Terkait kondisi ini, Tribun meminta penilaian dari pakar keuangan Negara, Drs Siswo Sujanto, DEA, melalui kontak telepon. Siswo merupakan Direktur Pusat Kajian Keuangan Negara dan Daerah Universitas Satria Artha Makassar.
Siswo telah terlibat aktif sebagai anggota tim penyusunan beberapa paket UU keuangan Negara dan perbendaharaan Negara. Ia juga menjadi ahli dalam beberapa kasus peradilan penting di level nasional, seperti kasus Bank Indonesia, Depsos RI, juga Sisminbakum.
“Pada prinsipnya negara harus menjamin kesejahteraan masyarakat. Caranya dengan memenuhi lima kebutuhan dasar. Yaitu keamanan dan ketertiban, peradilan, kesehatan, pendidikan, dan kesejahteraan umum. Termasuk dalam hal ini sarana prasarana jalan, jembatan, pencegah banjir, dan transportasi,” kata Siswo.

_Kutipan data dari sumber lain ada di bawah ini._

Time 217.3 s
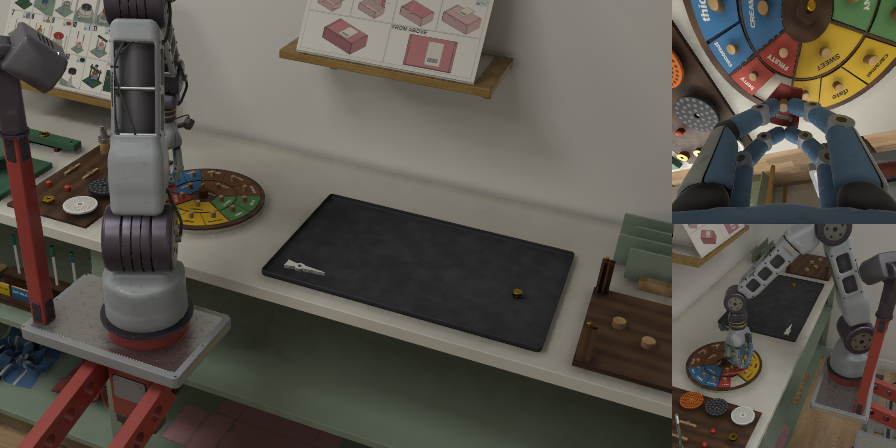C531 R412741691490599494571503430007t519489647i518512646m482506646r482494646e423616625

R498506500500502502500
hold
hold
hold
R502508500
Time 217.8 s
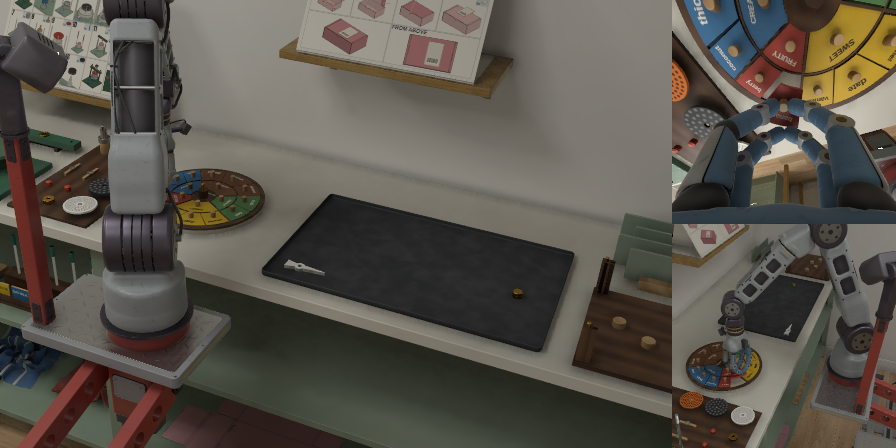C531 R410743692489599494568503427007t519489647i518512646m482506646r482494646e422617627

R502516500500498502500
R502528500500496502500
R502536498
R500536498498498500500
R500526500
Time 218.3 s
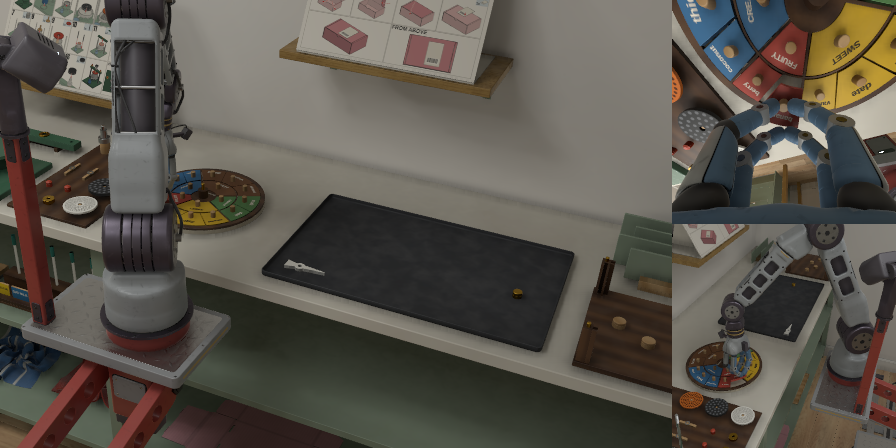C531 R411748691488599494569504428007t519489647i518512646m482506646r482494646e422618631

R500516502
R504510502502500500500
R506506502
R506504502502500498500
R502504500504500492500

Kemudian agar tidak rancu, dibuatlah klasifikasi kewajiban berjenjang. “Kewajiban itu merupakan kewajiban negara kepada masyarakat. Karena kemampuan keuangan terbatas, maka dibebankan pada masing-masing pihak sesuai level pemerintahan. Karena dalam provinsi ada jalan penghubung antar kabupaten, maka dibiayai provinsi. Sedangkan jalan antar provinsi, dibiayai Negara melalui APBN,” katanya.

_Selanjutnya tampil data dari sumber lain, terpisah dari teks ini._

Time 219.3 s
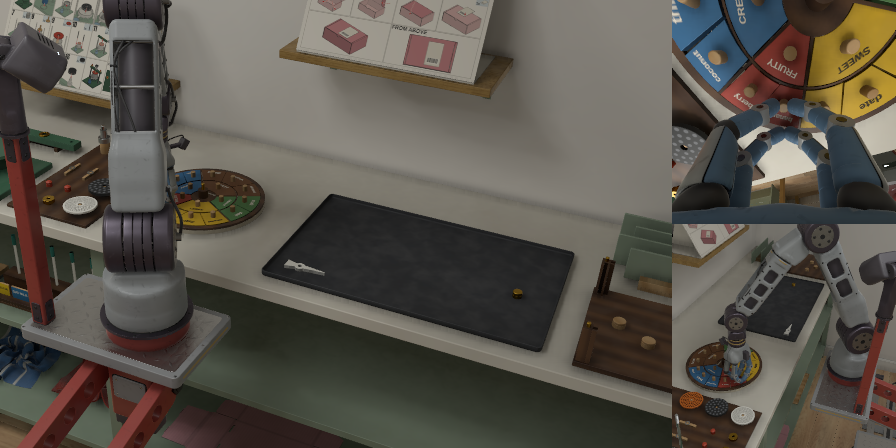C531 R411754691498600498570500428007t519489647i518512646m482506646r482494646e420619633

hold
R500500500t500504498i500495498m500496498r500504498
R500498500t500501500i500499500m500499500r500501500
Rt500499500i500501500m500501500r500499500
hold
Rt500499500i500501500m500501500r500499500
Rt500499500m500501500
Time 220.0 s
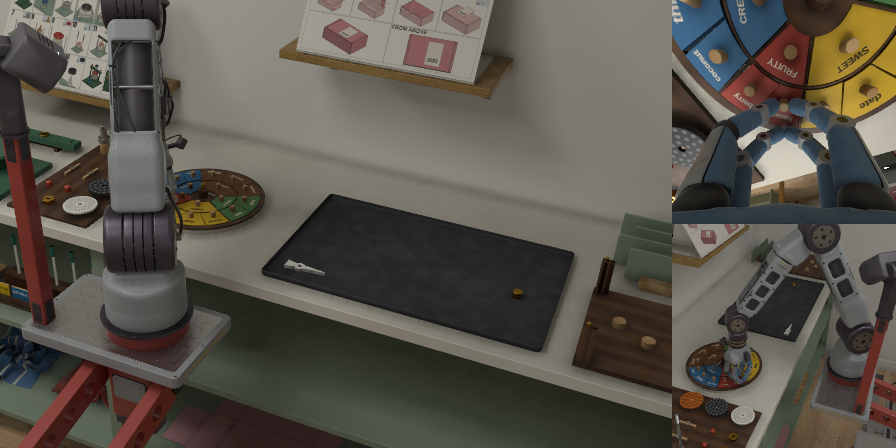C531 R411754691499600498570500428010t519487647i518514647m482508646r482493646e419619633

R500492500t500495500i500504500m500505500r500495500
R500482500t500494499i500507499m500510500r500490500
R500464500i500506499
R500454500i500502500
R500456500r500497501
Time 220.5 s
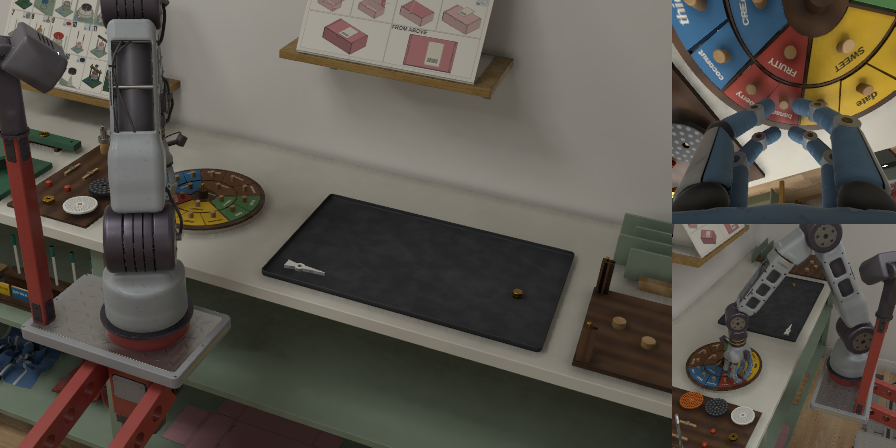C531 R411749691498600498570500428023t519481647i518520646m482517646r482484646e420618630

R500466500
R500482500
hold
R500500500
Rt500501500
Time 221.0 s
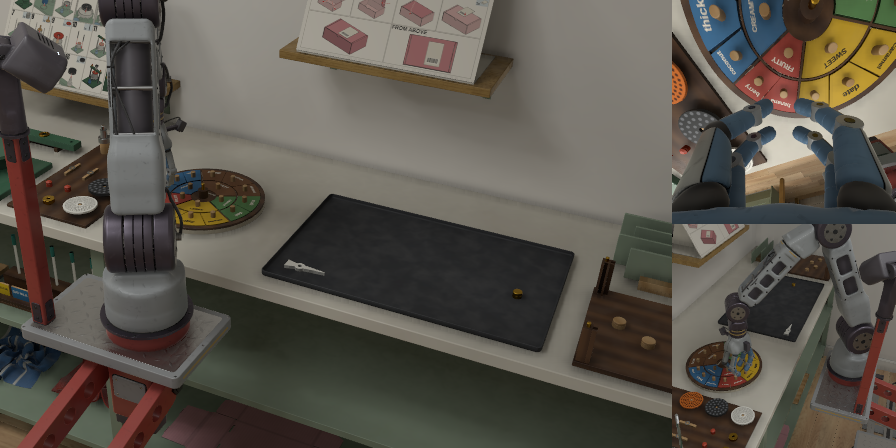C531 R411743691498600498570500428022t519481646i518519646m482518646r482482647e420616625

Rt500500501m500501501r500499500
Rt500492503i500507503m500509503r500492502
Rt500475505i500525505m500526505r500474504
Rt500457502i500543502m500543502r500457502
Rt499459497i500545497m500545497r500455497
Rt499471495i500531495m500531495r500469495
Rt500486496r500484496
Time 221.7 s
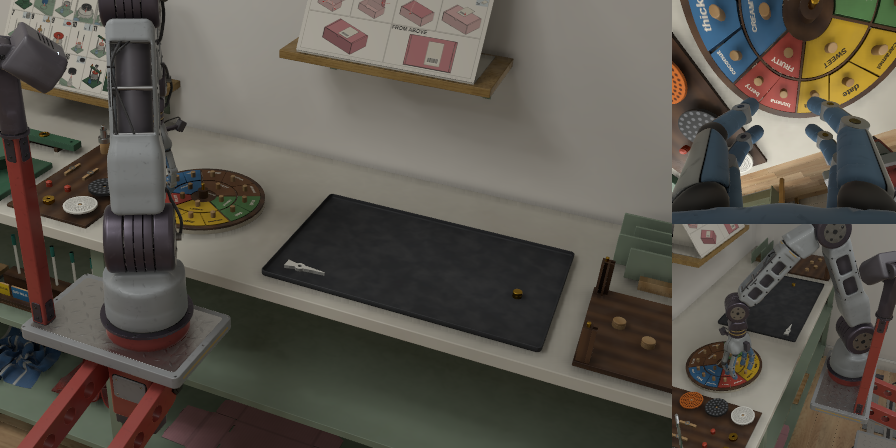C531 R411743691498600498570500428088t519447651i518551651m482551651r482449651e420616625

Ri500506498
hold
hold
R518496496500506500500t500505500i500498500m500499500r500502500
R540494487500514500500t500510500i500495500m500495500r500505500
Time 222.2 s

Namun menurut Siswo, pola ini tidaklah kaku. “Ada yang mengatakan, ada (klasifikasi, red) jalan negara, jalan provinsi, dan jalan kabupaten. Kalau ada kemampuan dan kelebihan anggaran, kabupaten juga bisa “ngomong”,” katanya. Sedangkan bilamana dibuat garis batas yang tegas dan kaku, maka masyarakat yang akan sengsara.
Ia menilai, pembangunan dan pemeliharaan jalan negara atau provinsi oleh kabupaten/kota boleh dilaksanakan sebagai bentuk tanggungjawab untuk mensejahterakan rakyat. Untuk kasus di wilayah Kutim, keluhan tentang kondisi jalan muncul dari pengguna jalan negara, jalan provinsi, maupun jalan kabupaten di pedalaman.

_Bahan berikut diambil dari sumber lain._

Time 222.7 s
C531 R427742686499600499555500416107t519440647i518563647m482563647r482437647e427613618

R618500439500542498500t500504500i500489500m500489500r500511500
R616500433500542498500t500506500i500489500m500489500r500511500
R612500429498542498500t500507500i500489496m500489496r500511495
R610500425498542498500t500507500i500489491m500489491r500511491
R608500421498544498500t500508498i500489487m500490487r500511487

“Pola itu boleh dilakukan sebagai bentuk tanggung jawab untuk mensejahterakan rakyat. Semua kembali pada nawaitu-nya (niatnya, red),” katanya. Dengan adanya garis batas, yang banyak terjadi adalah saling menunggu dalam perbaikan jalan.
“Bagaimanapun rakyat harus kita sejahterakan. Jalan negara yang berada di wilayah kita bisa kita perbaiki sendiri. Nantinya saat pemeriksaan keuangan, akan dijelaskan bahwa biaya provinsi belum turun,” katanya. Namun ia menekankan, pembiayaan haruslah dilakukan di wilayah adminisitratif daerah yang bersangkutan, dan bukan di wilayah administratif kabupaten lain.
Meskipun demikian, pada kasus khusus dan darurat, APBD Kabupaten bisa dilakukan untuk membantu pembiayaan pembangunan di luar daerah administratif dalam kondisi yang benar-benar genting.
“APBD memang hanya digunakan untuk kabupaten yang bersangkutan. Namun pada kasus khusus, misalnya ada bendungan di daerah lain yang hampir hancur yang letaknya berdekatan dengan daerah yang bersangkutan. Namun daerah pemilik bendungan tidak punya dana memperbaiki. Kalau bendungan dibiarkan, maka kedua wilayah akan hancur. Kita harus melihatnya pada konteks kewajiban negara mensejahterakan rakyat,” katanya.